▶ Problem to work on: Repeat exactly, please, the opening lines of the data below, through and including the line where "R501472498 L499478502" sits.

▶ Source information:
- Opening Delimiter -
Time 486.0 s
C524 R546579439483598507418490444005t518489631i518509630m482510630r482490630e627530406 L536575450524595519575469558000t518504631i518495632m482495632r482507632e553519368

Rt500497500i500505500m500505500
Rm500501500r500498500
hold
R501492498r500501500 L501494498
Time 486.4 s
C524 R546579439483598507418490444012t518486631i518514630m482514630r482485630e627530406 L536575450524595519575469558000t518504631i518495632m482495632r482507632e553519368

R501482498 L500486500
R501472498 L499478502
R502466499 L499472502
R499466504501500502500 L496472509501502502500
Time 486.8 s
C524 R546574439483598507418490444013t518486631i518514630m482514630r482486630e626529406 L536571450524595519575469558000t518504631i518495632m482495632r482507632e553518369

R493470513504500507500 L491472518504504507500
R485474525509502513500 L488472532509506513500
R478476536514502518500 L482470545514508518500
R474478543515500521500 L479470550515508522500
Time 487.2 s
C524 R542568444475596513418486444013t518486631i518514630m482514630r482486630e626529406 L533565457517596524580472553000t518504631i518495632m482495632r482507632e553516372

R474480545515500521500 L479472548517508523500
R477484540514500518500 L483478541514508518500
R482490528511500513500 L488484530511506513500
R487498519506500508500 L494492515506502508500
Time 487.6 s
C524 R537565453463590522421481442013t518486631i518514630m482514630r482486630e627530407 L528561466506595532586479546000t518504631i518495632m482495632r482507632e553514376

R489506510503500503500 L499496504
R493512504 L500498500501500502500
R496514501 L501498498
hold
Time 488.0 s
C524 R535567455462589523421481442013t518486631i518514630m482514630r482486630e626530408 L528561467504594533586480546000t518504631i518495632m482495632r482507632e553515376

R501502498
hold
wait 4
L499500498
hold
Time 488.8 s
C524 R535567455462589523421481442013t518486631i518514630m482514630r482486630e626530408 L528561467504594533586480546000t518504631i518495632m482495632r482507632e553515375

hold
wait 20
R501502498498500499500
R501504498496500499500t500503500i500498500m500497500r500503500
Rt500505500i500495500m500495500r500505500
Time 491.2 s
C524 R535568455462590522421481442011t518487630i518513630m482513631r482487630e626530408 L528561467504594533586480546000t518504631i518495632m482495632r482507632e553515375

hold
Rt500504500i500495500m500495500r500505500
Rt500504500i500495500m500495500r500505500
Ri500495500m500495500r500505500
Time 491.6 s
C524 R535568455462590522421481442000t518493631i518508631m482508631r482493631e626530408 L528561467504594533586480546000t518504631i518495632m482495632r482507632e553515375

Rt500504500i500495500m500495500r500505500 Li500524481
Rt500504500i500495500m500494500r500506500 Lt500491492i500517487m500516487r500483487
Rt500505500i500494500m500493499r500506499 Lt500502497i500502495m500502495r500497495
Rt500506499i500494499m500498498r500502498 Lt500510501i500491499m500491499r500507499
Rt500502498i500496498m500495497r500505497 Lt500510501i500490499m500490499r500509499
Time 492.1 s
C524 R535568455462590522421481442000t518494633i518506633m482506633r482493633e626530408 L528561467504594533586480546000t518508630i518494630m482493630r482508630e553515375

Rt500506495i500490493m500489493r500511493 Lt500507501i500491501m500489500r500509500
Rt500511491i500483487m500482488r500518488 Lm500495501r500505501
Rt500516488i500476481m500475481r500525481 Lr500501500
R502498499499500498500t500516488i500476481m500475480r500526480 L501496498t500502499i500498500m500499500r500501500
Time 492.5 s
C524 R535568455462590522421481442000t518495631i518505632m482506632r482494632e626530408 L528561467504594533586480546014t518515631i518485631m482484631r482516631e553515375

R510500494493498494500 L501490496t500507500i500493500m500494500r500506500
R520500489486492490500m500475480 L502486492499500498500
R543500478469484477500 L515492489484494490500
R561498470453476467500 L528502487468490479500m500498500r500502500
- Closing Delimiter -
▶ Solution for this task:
Time 486.0 s
C524 R546579439483598507418490444005t518489631i518509630m482510630r482490630e627530406 L536575450524595519575469558000t518504631i518495632m482495632r482507632e553519368

Rt500497500i500505500m500505500
Rm500501500r500498500
hold
R501492498r500501500 L501494498
Time 486.4 s
C524 R546579439483598507418490444012t518486631i518514630m482514630r482485630e627530406 L536575450524595519575469558000t518504631i518495632m482495632r482507632e553519368

R501482498 L500486500
R501472498 L499478502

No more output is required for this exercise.